BDP (Big-Data Poetry) currently investigates machine learning and neural networks as tools for literary creation. The work is ongoing and open-ended.
2016-2017 BDP: investigates machine learning using Tensorflow, Keras and PyTorch. Neural net models are trained on a custom corpus of 600,000 lines of contemporary poetry: from the romantic epoch to the 20th century avant garde. Successful models are then sequentially asked to generate poems in an infinite loop.
The live poem output is now used as a projection in conjunction with spoken word performances. The Python-based terminal then becomes a site for writing by the machine, reading by the human poet who must attempt to stitch and weave together poems from the incoherent hybrid yet often astonishing word-debris.
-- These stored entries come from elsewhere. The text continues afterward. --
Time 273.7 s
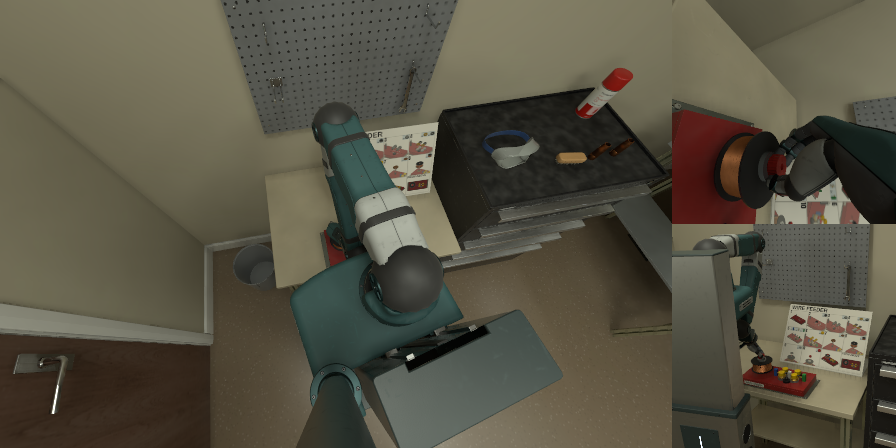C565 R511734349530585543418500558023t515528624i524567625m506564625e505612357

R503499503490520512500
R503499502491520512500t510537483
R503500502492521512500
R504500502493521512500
Current installation mode can be for as many screens as are available in a space. The generation process runs easily on laptop. Future iterations will involve real-time synthetic audio during performances to accompany spoken word (controlled by Leap and a neural net inside Wekinator).
Previously in 2011-2014, BDP used a combination of data visualization, language analytics, classification algorithms, entity recognition and part-of-speech replacement techniques. Based on these templates, a Python script generated thousands of poems per hour. Sometimes Jhave reads along with this writing machine, verbally stitching and improvising spoken poems.
Jhave is a digital poet, prof , & author of Aesthetic Animism: Digital Poetry’s Ontological Origins (MIT Press, 2016).